Two novel C-terminal resistance-related mutations have been found in HIV-1C, M357R in CN and E529D in RNH. The former is more likely to display a distinguishable phenotype, as it substitutes a polar, charged residue (R) for a nonpolar counterpart (M). To the best of our knowledge, this is the first report of an HIV-1 non-B subtype-specific mutation occurring in the RT C-terminal portions of viruses infecting patients under treatment failure.
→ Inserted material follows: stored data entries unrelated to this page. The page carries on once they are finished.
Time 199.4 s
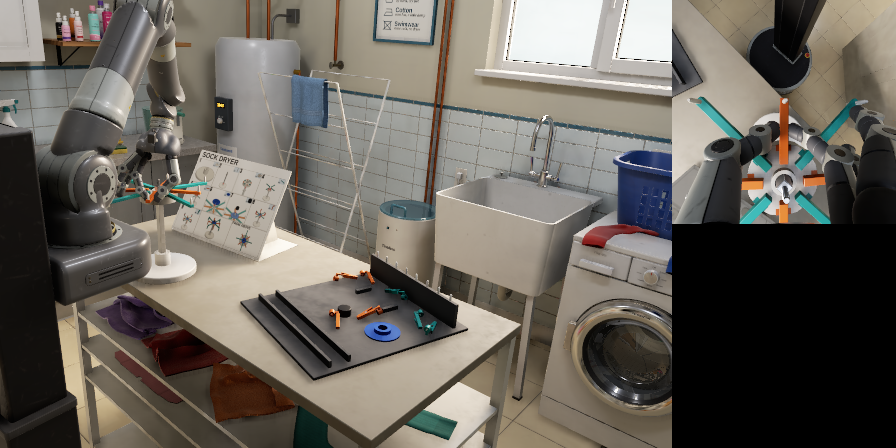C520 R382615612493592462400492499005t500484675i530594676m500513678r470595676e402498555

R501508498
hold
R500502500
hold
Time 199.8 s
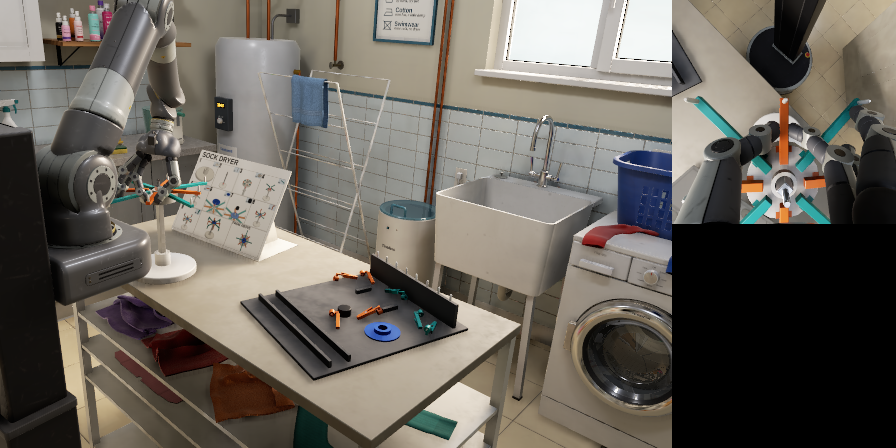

The mutation E529D also was selected among global HIV-1B strains; however, the low number of RNH sequences from drug-resistant strains of non-B subtypes did not allow us to evaluate whether the mutation could be selected in other HIV-1 subtypes and/or recombinant forms. Although one fifth of RTI-resistant Brazilian HIV-1C selected the E529D mutation, the same was not observed among global HIV1-C strains. Phenotypic studies are warranted to evaluate the detailed impact of these changes on drug resistance and RT fitness in different HIV-1 genetic forms.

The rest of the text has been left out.